產業軍多是由國營大中型工廠的人員組成。由於廠大人多,紀律嚴明,所以實力壯,戰力強。他們的同盟者是成都近郊的“貧下中農戰鬥軍”。顧名思義,這是以貧下中農為主體的群眾組織,多是青壯二哥,亦人多勢眾。而成都工人造反兵團,雖然也有一部分大廠的工人,但更多的是由像文化用品社這樣的小廠工人構成,還有很多是供銷社、商店等財貿部門的職工,年齡參差,人員紛雜。工人造反兵團中,甚至有一個街道工業分團,裏麵多有市井江湖人員,成員更為複雜。

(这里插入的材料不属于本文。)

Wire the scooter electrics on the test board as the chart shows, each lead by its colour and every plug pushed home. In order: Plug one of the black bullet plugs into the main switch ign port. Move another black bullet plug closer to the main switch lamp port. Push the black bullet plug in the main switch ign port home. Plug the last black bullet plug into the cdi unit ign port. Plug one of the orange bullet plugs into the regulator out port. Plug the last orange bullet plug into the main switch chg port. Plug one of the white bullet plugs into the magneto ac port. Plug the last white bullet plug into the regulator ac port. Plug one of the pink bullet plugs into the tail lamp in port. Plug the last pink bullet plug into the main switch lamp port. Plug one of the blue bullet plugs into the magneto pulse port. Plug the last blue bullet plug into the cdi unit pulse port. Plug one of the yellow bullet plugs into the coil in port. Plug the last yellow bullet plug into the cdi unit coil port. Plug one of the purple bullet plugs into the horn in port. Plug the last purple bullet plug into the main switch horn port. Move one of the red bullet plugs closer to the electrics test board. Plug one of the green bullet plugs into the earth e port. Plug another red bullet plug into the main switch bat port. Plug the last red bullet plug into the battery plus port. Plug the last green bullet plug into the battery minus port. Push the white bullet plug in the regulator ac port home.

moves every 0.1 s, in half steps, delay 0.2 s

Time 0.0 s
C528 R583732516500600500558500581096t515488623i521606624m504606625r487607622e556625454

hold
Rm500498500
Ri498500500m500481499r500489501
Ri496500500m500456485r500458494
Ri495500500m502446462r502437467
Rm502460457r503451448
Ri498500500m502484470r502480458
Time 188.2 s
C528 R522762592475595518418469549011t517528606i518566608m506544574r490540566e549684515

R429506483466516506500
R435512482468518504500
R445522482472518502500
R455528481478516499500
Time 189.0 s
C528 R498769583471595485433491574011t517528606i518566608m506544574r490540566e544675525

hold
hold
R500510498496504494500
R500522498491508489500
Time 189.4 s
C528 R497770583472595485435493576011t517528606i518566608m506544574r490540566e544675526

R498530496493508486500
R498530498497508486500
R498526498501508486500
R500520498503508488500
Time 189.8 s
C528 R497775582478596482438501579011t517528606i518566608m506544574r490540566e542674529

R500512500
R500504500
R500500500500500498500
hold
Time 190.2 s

但當年的工人造反兵團占有三個優勢。其一是,順應了偉大領袖的戰略部署,起來批判修正主義,打倒走資派,因此理直氣壯,占有“革命”高度而睥睨文革眾生。其二是得到大中學生們的鼎力相助,包括來自“毛主席身邊”的首都紅衛兵的支持。大學生,如川大八二六和紅衛兵成都部隊,以知識分子的敏銳頭腦,給這些市民階層的造反者出謀劃策,處處能搶占先機。其三是,由於造反兵團的人員來自市區各階層,“接地氣”,因此得到廣大市民的支持。而強悍的產業工人軍和貧下中農軍,此時卻恰恰缺乏這關鍵的三個優勢。他們在特定的時期,突然成了革命的絆腳石。
這一點,當時的他們,可能沒有幾個人能想明白。不過,人多勢眾的我們,在高呼“捍衛”,“打倒”,“砸爛”時,又有幾個人能想明白呢?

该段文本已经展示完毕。